Thursday, December 18, 2025

Who were the Emishi?

I am pondering "Japan": not as an archipelago of land, but as zones of sea.

The southern Japanese islands, and the south half of Honshu, is Yayoi/Jomon. This is where Nipponese was ancestrally spoken; "Yamato" is a term sometimes used. Also wider Japonic south to Okinawa...

...and part of Korea. When Japonic was purged off of Korea remains a question, I believe. Clearly Korea was the Yayoi homeland, even Kofun. Once "Cipan-guo" was its own empire, its interests in the peninsula conflicted with the Tang interests; which the Tang won. What I don't know is if those Japanese interests were a colony, or local holdouts who naturally kept ties over the strait. I expect, the latter (I have my eye on Gaya). So there's one zone: the Korea-Honshu sea zone.

Ainu when first noted (by Russians!) was spoken along north Hokkaido, Sakhalin, and the Kurils. That's another sea zone.

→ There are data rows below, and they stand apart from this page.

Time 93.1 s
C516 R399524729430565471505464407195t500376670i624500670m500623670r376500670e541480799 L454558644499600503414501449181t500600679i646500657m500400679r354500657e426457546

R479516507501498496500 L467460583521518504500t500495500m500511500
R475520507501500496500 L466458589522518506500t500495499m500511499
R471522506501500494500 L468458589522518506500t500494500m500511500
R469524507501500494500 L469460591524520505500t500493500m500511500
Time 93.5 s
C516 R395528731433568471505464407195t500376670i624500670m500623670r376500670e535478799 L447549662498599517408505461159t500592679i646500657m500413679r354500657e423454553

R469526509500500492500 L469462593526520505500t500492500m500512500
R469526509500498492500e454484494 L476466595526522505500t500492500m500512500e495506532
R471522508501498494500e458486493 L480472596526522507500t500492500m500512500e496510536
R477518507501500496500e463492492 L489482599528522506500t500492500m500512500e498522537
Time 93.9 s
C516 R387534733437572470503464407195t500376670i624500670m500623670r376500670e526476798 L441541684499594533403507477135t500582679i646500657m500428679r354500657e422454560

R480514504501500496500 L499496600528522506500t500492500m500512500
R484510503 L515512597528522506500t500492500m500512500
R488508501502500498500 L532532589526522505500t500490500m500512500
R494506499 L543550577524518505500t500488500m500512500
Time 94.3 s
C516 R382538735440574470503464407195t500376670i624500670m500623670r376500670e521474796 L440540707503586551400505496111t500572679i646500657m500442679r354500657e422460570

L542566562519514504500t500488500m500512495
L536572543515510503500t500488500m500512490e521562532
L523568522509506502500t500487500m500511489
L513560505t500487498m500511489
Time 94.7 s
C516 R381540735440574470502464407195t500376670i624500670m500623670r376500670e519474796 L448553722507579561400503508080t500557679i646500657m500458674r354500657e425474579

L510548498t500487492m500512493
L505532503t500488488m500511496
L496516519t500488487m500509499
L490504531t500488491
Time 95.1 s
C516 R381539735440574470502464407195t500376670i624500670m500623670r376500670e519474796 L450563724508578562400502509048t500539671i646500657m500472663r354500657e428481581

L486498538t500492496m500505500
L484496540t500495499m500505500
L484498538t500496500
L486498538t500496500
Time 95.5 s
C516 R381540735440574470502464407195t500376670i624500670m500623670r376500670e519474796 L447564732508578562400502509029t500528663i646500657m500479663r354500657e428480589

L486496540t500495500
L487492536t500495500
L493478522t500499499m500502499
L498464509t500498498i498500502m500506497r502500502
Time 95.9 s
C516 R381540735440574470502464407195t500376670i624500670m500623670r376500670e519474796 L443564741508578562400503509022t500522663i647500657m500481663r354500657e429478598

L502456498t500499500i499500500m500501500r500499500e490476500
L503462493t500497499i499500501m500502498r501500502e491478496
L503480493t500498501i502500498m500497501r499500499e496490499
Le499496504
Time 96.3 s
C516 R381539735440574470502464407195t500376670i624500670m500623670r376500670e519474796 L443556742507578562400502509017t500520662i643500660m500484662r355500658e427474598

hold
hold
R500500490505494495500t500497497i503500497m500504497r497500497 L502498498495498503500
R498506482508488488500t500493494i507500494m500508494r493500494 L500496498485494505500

Last March, I was considering the Matsumae holding in south Hokkaido. Now: the Matsumae considered themselves full Japanese. They spoke that language, were the Yayoi/Jomon mix, bowed to the Emperor, all-o'-that. By then they knew of Ainu north of them and that they were different. So even in the nineteenth century (as we term it), when all Japanese claimed the same culture, those up in that north island weren't integrated into the tax system. This Matsumae autonomy could be possible only by geography, and the technology at the time. I think we have here an intervening sea zone: between southern Hokkaido, and northern Honshu. If the shogun had trouble controlling this far with eighteenth-century tech; how well could the emperor control it with eighth-century tech?

In the Middle Ages, before the Matsumae, south Hokkaido and north Honshu were controlled by "Emishi". The old (south) Japanese - the Yamato - considered them like the Chinese or the Russians considered tatars. Like barbarians.

I don't think the Emishi were Ainu. I think the Yamato-Japanese at the time had boats and could meet some Ainu, up north; so saw, likewise, that the Emishi didn't behave like the Ainu, anymore than either of them behaved like Koreans or Chinese. You would think, otherwise, that the Japanese should have lumped the Emishi with the Ainu together - at that time, not now.

So what language did the Emishi speak? What was their culture other than "fighting the Yamato"? Maybe the Emishi were the indigenes of Honshu, before the Kofun came. Maybe what we call "Japanese" is the old Gaya language. In this case the Emishi were simply crushed between the new Japanese empire, and the Ainu of north Hokkaido.